I read a lovely article today, thanks David for the link, which likened life to a jigsaw puzzle. The article is about a comedian who passes on his messages and thoughts through humour, apparently about anything and everything.
This is the link to the full article here and yes, I now want to watch the show now.
I have taken some of the words, portions only, added my own, and ruthlessly plagiarised for my own purposes, but the original is a much better read.
“we are all piecing together our own jigsaws with every lesson we learn and everything we experience. The catch is — we all lost the box so we must guess what the image should be like.
This “perfect” life plan. The belief that life is designed and arranged into very specific stages. ( we all know how imperfect life turns out and not to the grand plan. There is a virus around that makes us believe that life should be perfect, and so many of us are infected. – Jennifer)
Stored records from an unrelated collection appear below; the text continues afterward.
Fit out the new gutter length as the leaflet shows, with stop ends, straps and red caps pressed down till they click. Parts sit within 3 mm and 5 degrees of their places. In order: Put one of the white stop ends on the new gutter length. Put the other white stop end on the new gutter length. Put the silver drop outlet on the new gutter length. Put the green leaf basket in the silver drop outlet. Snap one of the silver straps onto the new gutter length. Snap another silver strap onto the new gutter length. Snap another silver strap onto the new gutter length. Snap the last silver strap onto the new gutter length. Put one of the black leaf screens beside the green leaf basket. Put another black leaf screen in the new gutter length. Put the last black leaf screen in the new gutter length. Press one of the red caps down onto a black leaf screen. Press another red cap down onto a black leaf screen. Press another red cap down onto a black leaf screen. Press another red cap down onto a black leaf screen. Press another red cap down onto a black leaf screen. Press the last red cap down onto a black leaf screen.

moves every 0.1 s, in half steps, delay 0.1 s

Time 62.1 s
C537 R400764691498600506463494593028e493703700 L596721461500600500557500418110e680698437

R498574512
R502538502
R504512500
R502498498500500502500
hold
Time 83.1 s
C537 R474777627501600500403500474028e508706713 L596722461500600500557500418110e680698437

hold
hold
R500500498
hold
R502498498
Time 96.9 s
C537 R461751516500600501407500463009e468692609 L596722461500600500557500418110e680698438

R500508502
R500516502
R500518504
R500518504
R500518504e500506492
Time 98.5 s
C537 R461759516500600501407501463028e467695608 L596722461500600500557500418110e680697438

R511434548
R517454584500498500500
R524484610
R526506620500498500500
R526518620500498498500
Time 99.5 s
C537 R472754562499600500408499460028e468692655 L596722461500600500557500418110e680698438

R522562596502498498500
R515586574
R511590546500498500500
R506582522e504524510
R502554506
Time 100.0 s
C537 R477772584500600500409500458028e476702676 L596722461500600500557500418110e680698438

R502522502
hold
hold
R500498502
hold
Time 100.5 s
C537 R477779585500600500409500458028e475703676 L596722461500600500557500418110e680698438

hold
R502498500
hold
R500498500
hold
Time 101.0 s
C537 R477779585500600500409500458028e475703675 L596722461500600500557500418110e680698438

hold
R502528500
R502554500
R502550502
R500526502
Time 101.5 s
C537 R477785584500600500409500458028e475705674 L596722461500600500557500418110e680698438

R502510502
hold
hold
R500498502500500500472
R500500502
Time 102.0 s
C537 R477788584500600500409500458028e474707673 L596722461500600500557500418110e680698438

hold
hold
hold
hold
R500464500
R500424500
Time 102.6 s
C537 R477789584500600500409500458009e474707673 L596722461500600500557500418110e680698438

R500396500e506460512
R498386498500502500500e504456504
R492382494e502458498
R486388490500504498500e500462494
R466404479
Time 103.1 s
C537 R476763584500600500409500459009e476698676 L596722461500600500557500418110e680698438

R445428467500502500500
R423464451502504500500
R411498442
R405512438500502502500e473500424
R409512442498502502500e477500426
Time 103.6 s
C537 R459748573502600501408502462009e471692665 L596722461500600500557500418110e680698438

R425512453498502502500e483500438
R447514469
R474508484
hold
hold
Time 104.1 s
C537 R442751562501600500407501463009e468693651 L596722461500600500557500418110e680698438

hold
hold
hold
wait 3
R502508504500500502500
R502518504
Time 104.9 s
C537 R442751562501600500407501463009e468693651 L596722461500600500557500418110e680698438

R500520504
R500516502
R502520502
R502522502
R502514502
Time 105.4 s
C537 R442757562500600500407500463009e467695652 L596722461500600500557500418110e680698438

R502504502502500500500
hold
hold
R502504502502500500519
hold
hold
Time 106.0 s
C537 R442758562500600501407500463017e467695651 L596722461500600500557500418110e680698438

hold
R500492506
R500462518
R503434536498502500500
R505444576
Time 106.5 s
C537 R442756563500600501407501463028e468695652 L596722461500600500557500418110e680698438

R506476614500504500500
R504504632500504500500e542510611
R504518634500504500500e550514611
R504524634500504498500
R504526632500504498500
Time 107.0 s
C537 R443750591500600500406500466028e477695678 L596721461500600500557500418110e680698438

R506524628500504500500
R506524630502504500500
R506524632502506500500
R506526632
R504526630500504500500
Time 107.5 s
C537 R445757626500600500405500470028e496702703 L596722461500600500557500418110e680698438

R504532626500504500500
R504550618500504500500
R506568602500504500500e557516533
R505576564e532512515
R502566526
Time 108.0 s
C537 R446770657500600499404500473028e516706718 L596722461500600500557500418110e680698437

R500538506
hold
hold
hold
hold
I believe that working toward completing our personal jigsaw puzzle is our journey of self-fulfillment. It’s all the things we do, all the pieces that we put together that fulfill who we are. It’s the combination of our passions, our skills, our experiences, the lessons we’ve learned, and the support from our loved ones that helps us get there.
Piece by piece. Step by step.
But if each and every one of us is like a jigsaw puzzle then we are the only ones who can put those pieces together for ourselves.”
Did I ever envisage MS as part of my life ? Losing the ability to participate in some of my beloved activities at any more than a most basic level ? Making the decision to go for an experimental procedure involving chemotherapy? Not in my life plan.
However, neither was meeting people with whom I’ll stay friends for life, experiencing the amazing kindness of the nurses here, telling Dr Federenko about Muppet and he pulls out his phone to show me his beloved 13.5kg Maine Coone, in a weird way enjoying 9 days of isolation and time to just quietly exist, realising the extent of the community around me, seeing this amazing city … all part of my jigsaw now.
I got out into the autumn air again today, before being put on my last infusion, and it was lovely again to breathe in fresh, slightly chill autumn air. I sat in the little chapel again, and just enjoyed being outdoors.
Now I am on my last treatment, a five hour infusion and of course I get an IV stand with a wonky wheel so can’t wheel the thing around straight. This last treatment suppresses the last of the renegade B cells which are part of the immune system attacking my myelin sheath, it’s a treatment complementary to the chemotherapy.
I must be clear here, I have had an incredibly good experience with the treatment, with side effects as predicted but minimal only. So everything please read on that basis. I am hoping and praying that this run of fortune continues.
Tomorrow is a rest day in the hospital, then middle of the day Wednesday … the long journey home.